During the first year after launch, they needed data showing whether it was meeting the needs of its target user (teachers) and achieving the business goal of acquiring new users. This information was crucial to determine whether to continue putting resourcing into developing the product line.
This case study shows how I conducted longitudinal UX research over a period of four years to:
Help stakeholders understand how users’ behavior and needs were evolving over time
Track user retention and engagement
Measure the impact of iterative design changes over time
Read on for more details in the full case study below.
Context
About the Client
I have had the privilege of working with an organization for nearly eight years that specializes in providing products and services for middle and high school teachers.
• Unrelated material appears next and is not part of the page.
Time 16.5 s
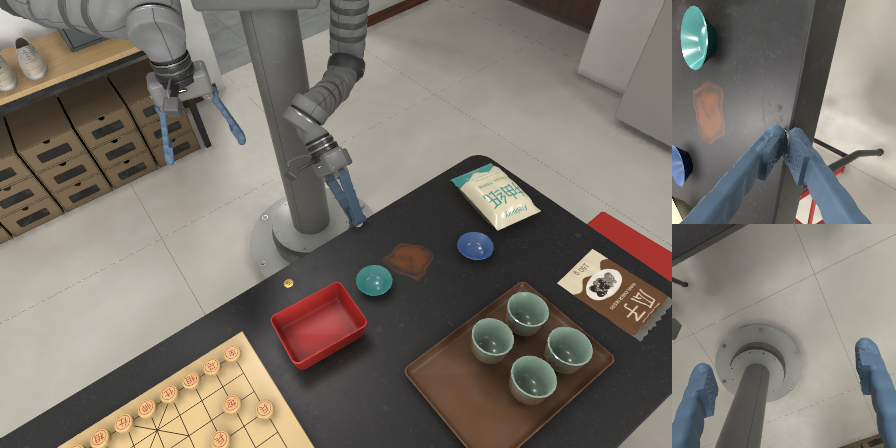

Their mission is centered on cultivating empathy and civic engagement among students.
Business Goals
Although classified as a nonprofit, it is helpful to consider this organization from a business perspective. Picture a company that allocates most of its resources to B2C products and services within the education sector.
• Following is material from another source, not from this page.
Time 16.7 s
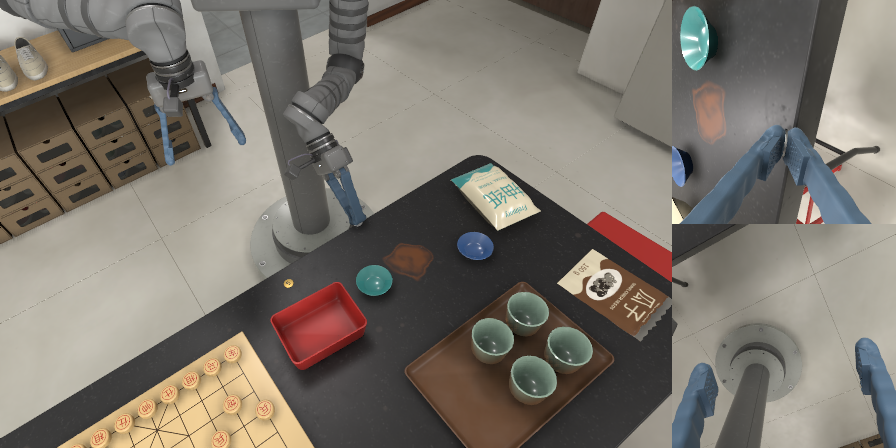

To expand their reach and impact among educators, they aimed to acquire new leads while deepening engagement with existing customers. This led to the development of a project focused on current events, which would not only generate new customers but also offer a fresh alternative to their traditional long-form case studies and textbooks.
The Current Events Project
In 2018, a cross-functional team was established to create biweekly content in response to breaking news events that aligned with the organization’s mission.
As the UX researcher and designer on the project team for four years, my focus was on providing data-informed recommendations to colleagues for iterative design changes that would improve the usability of our resources, and connecting stakeholders with feedback from real users.
How can we better understand the needs of our audience and identify opportunities to improve our product?
Understanding the Problem
Following the first year of the project, during which over 25 resources were released, stakeholders in leadership sought to determine whether the new product line was viable as a method of acquiring new customers and whether the content was effective at filling a gap in our existing offerings. I needed to evaluate if the resources were having a positive impact so that leadership could decide whether continued investment was justified.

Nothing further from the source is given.